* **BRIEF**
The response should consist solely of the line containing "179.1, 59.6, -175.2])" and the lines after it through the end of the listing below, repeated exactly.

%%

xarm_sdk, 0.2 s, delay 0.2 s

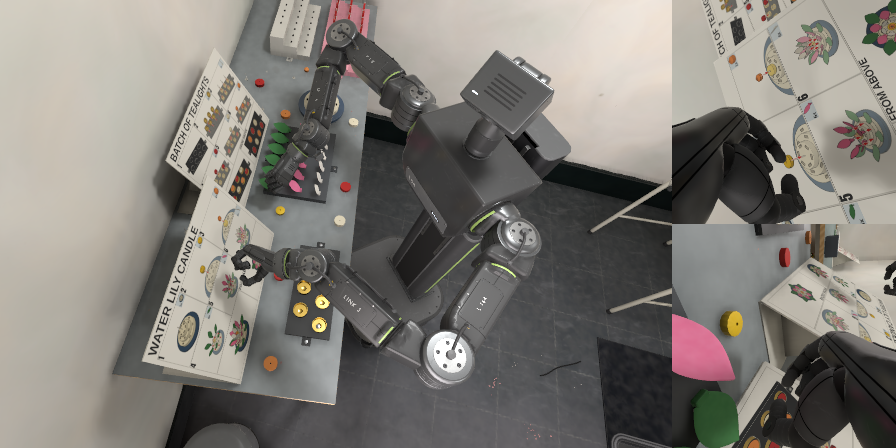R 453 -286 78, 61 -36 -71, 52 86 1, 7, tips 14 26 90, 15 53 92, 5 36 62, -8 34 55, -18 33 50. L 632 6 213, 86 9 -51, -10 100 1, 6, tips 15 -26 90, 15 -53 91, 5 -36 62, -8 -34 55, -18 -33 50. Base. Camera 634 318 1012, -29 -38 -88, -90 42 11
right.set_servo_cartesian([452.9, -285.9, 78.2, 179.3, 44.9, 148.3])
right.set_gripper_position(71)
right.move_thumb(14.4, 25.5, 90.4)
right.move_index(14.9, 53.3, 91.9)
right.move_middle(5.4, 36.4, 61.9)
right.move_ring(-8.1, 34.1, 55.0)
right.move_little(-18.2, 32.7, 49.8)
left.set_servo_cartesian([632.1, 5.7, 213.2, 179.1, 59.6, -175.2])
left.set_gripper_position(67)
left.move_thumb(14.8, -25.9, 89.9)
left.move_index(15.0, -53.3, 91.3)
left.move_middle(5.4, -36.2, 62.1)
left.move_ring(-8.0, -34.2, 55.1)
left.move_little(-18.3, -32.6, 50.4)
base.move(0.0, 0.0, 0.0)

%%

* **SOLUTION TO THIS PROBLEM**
left.set_servo_cartesian([632.1, 5.7, 213.2, 179.1, 59.6, -175.2])
left.set_gripper_position(67)
left.move_thumb(14.8, -25.9, 89.9)
left.move_index(15.0, -53.3, 91.3)
left.move_middle(5.4, -36.2, 62.1)
left.move_ring(-8.0, -34.2, 55.1)
left.move_little(-18.3, -32.6, 50.4)
base.move(0.0, 0.0, 0.0)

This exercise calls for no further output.